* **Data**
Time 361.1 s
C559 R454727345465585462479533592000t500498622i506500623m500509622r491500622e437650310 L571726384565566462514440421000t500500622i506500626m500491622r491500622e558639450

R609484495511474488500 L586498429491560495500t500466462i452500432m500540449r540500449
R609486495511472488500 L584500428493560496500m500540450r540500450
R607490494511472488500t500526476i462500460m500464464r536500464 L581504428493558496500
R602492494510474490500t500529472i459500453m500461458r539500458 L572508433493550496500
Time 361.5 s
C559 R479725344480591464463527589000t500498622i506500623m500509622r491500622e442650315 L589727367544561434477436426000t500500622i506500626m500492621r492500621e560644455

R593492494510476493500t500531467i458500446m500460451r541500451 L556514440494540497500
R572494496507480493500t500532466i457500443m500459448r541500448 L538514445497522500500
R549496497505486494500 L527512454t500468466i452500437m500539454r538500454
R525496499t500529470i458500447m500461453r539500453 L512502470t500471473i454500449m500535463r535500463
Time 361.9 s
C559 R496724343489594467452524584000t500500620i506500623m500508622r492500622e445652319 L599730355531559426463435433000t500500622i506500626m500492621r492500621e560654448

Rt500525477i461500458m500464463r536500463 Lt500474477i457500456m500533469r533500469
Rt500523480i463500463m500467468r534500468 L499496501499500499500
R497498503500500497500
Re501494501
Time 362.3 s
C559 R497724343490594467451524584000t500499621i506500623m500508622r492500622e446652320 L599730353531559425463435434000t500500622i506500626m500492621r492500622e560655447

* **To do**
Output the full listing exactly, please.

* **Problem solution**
Time 361.1 s
C559 R454727345465585462479533592000t500498622i506500623m500509622r491500622e437650310 L571726384565566462514440421000t500500622i506500626m500491622r491500622e558639450

R609484495511474488500 L586498429491560495500t500466462i452500432m500540449r540500449
R609486495511472488500 L584500428493560496500m500540450r540500450
R607490494511472488500t500526476i462500460m500464464r536500464 L581504428493558496500
R602492494510474490500t500529472i459500453m500461458r539500458 L572508433493550496500
Time 361.5 s
C559 R479725344480591464463527589000t500498622i506500623m500509622r491500622e442650315 L589727367544561434477436426000t500500622i506500626m500492621r492500621e560644455

R593492494510476493500t500531467i458500446m500460451r541500451 L556514440494540497500
R572494496507480493500t500532466i457500443m500459448r541500448 L538514445497522500500
R549496497505486494500 L527512454t500468466i452500437m500539454r538500454
R525496499t500529470i458500447m500461453r539500453 L512502470t500471473i454500449m500535463r535500463
Time 361.9 s
C559 R496724343489594467452524584000t500500620i506500623m500508622r492500622e445652319 L599730355531559426463435433000t500500622i506500626m500492621r492500621e560654448

Rt500525477i461500458m500464463r536500463 Lt500474477i457500456m500533469r533500469
Rt500523480i463500463m500467468r534500468 L499496501499500499500
R497498503500500497500
Re501494501
Time 362.3 s
C559 R497724343490594467451524584000t500499621i506500623m500508622r492500622e446652320 L599730353531559425463435434000t500500622i506500626m500492621r492500622e560655447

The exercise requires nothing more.